For a start, all the character models look like they’ve been carved out of granite with permanently clenched jaws and shoulders so broad, no average doorway could hope to accommodate them – Jesus, even Ken’s eyebrows look sturdy enough to pull a truck if he chose to actually change his facial expression. However, truly the best thing about Ashida’s approach to what is already greatly exaggerated material is how much the movie relishes stretching reality into the realms of utter bullshit with no explanation whatsoever just so the movie can be endlessly cool as fuck. For starters, there’s the whole people-exploding-with-a-single-punch thing which gives the animators plenty of opportunities to whip up endless examples of spectacular body horror as skulls, torsos and other fleshy parts detonate with all the ferocity of a Scanners movie. It may not exactly be high-brow, but it’s endlessly entertaining and the whole act of having someone get utterly nailed with a stiff right hand and then watching Ken nonchalantly walk away like a gunslinger while while his opponent talks trash blissfully unaware they’re about to burst like a fat guy’s shirt proves to be immensely satisfying even though the movie repeats it ad infinitum.

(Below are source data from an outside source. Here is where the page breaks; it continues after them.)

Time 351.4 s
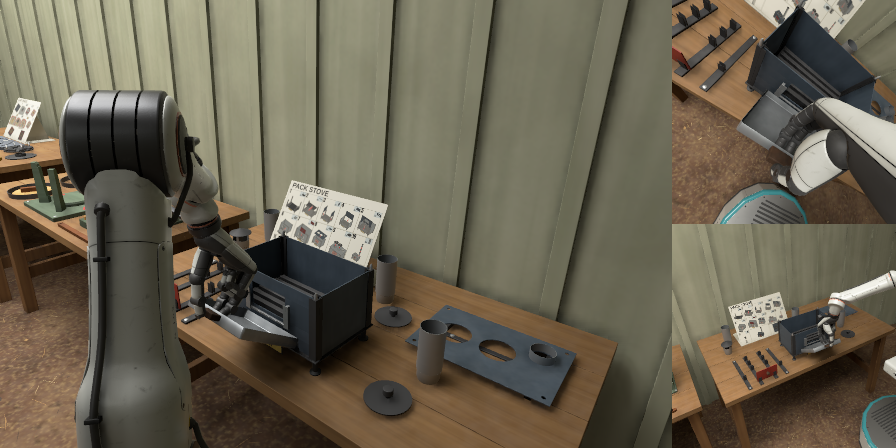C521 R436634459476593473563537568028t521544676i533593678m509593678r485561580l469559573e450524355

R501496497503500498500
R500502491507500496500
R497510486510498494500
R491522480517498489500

The film has rather an amusing lack of regard for continuity too, with various adversaries blantently changing sizes from shot to shot in order to ramp up the scale of the fights. It’s not unusual for some random thug suddenly shoot up from a healthy six foot five to an utterly ridiculous twenty meters and back again just to help create an awesome shot. It’s also unclear why some other people also have random superpowers as the dub I’m familiar with deems it a low priority to explain itself. Is the dude who can turn his skin to iron and the massive fat guy with the dough-like belly using some other form of funky martial art, or are they just mutants – the film decrees that it can’t possibly matter when there’s way more blood explosions to squeeze in.
Some might understandably find such grotesquely macho posturing obviously absurd – the women are literally nothing more than prizes to brawl for – and the film’s aggressive need to spray blood everywhere every four minutes feels somewhat immature when there’s barely any real characterization or plot to speak of. But the minimalist storytelling works hand in hand with the ultra-violence to create a fantasy film that almost veers into arthouse due to the weirdly abstract nature of the piece. Well, that and all the body-popping; and I’m not talking about the dance, either.
Ferocious, unrestrained by anything approaching reality and metal as fuck, Fist Of The North Star may have datedly a mite awkwardly here and there (a magnificently cheesey 80s rock ballad “Heart Of Madness” plays over a climactic fight like the worst kind of Rocky montage) and yet those who grew up with this level of insanity during their formative years will no doubt recalls Ken’s screechy lightning punches with a big smile on their faces.

It’s big, it’s ridiculous and it stick a muscular middle finger up and anything even resembling rudimentary physics or biology – but isn’t that the whole reason we love anime in the first place? Punch. Crunch. Splat. End scene.